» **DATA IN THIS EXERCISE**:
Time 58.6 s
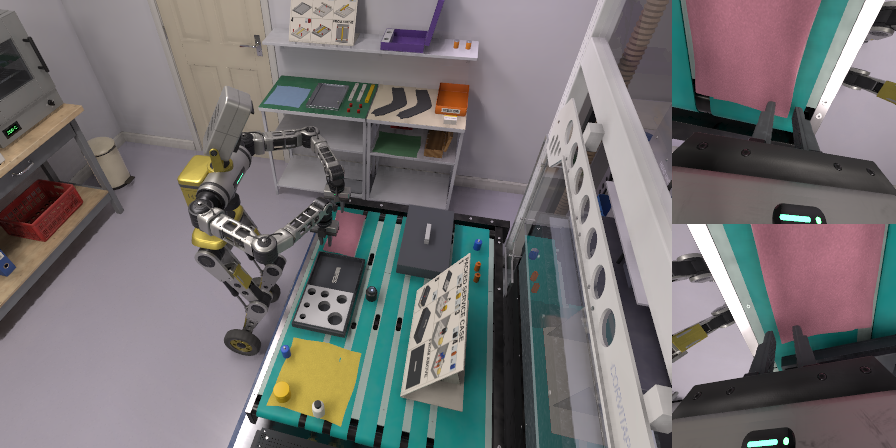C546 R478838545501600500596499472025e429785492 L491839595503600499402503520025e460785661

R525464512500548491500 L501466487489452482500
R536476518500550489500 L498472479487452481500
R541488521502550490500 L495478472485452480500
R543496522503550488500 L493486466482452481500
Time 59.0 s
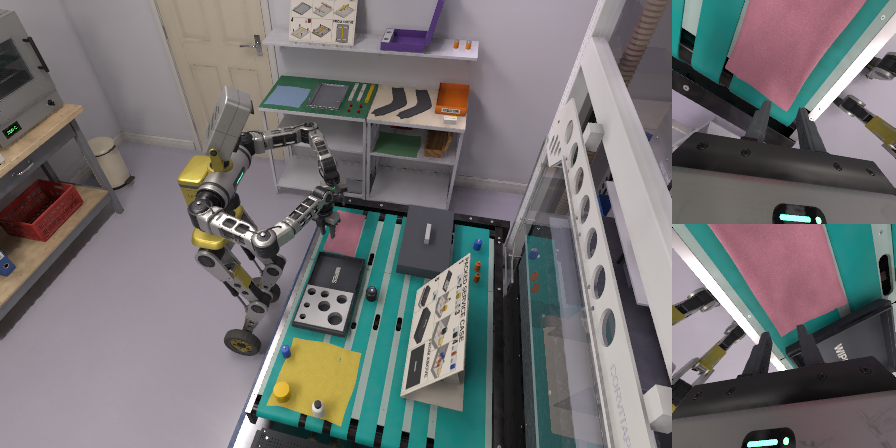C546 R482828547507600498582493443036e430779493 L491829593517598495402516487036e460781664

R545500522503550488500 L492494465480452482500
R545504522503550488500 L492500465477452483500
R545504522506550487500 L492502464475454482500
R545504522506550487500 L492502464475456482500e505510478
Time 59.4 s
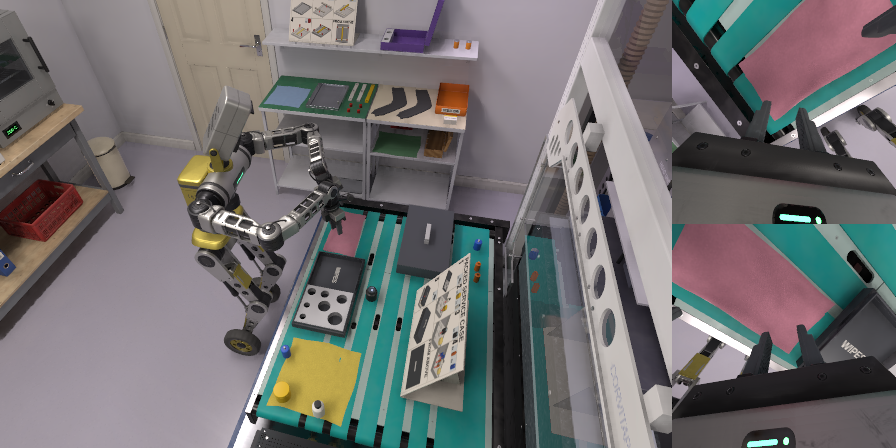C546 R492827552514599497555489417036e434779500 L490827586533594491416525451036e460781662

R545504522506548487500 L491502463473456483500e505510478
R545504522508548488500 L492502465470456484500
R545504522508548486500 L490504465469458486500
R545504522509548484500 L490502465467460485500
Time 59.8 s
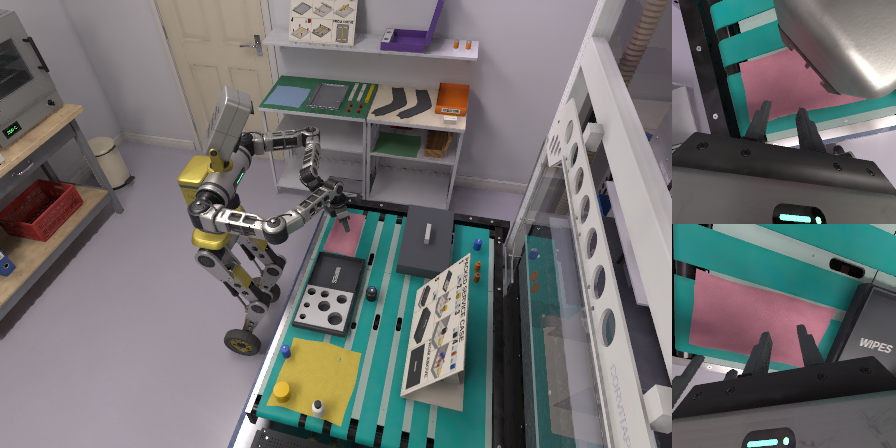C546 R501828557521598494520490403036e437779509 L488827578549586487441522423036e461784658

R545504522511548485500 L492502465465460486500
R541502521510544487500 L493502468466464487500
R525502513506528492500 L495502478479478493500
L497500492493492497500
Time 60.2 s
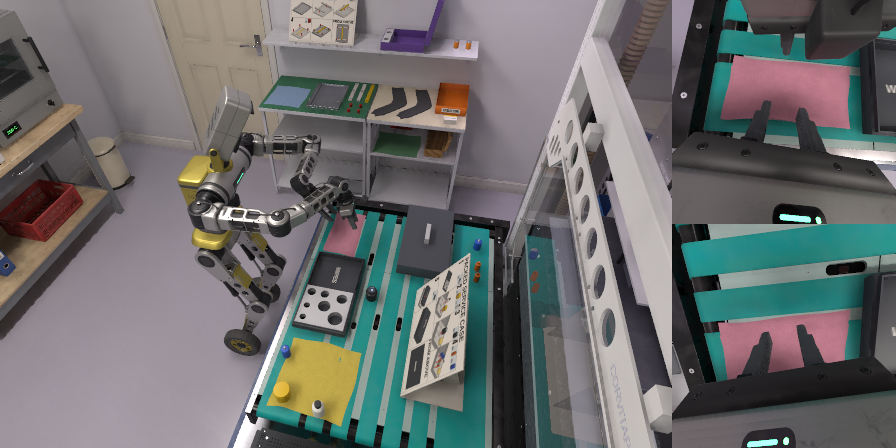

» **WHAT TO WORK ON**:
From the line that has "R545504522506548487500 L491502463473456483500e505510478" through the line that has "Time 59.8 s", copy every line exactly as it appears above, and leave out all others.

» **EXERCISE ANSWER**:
R545504522506548487500 L491502463473456483500e505510478
R545504522508548488500 L492502465470456484500
R545504522508548486500 L490504465469458486500
R545504522509548484500 L490502465467460485500
Time 59.8 s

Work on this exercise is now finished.